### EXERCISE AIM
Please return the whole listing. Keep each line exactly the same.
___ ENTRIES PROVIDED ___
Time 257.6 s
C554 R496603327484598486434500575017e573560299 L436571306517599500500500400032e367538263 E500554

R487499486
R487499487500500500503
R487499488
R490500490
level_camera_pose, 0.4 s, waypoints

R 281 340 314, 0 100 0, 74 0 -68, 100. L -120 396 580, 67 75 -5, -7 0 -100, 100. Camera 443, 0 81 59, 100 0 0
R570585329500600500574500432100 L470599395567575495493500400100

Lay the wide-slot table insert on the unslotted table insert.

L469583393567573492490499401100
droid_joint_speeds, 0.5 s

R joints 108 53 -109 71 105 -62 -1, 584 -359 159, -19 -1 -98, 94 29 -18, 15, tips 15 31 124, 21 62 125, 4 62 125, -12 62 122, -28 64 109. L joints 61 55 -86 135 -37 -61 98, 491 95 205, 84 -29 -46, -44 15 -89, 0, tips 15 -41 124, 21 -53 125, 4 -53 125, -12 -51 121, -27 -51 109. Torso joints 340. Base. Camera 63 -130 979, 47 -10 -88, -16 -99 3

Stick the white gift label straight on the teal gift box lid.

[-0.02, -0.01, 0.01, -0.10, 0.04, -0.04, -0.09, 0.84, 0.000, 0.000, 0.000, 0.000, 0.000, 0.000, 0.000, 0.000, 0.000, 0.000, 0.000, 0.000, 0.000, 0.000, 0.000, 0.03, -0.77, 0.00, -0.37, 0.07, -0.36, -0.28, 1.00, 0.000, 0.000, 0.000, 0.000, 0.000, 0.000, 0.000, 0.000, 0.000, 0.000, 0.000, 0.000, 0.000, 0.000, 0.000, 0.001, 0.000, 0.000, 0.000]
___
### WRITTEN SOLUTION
Time 257.6 s
C554 R496603327484598486434500575017e573560299 L436571306517599500500500400032e367538263 E500554

R487499486
R487499487500500500503
R487499488
R490500490
level_camera_pose, 0.4 s, waypoints

R 281 340 314, 0 100 0, 74 0 -68, 100. L -120 396 580, 67 75 -5, -7 0 -100, 100. Camera 443, 0 81 59, 100 0 0
R570585329500600500574500432100 L470599395567575495493500400100

Lay the wide-slot table insert on the unslotted table insert.

L469583393567573492490499401100
droid_joint_speeds, 0.5 s

R joints 108 53 -109 71 105 -62 -1, 584 -359 159, -19 -1 -98, 94 29 -18, 15, tips 15 31 124, 21 62 125, 4 62 125, -12 62 122, -28 64 109. L joints 61 55 -86 135 -37 -61 98, 491 95 205, 84 -29 -46, -44 15 -89, 0, tips 15 -41 124, 21 -53 125, 4 -53 125, -12 -51 121, -27 -51 109. Torso joints 340. Base. Camera 63 -130 979, 47 -10 -88, -16 -99 3

Stick the white gift label straight on the teal gift box lid.

[-0.02, -0.01, 0.01, -0.10, 0.04, -0.04, -0.09, 0.84, 0.000, 0.000, 0.000, 0.000, 0.000, 0.000, 0.000, 0.000, 0.000, 0.000, 0.000, 0.000, 0.000, 0.000, 0.000, 0.03, -0.77, 0.00, -0.37, 0.07, -0.36, -0.28, 1.00, 0.000, 0.000, 0.000, 0.000, 0.000, 0.000, 0.000, 0.000, 0.000, 0.000, 0.000, 0.000, 0.000, 0.000, 0.000, 0.001, 0.000, 0.000, 0.000]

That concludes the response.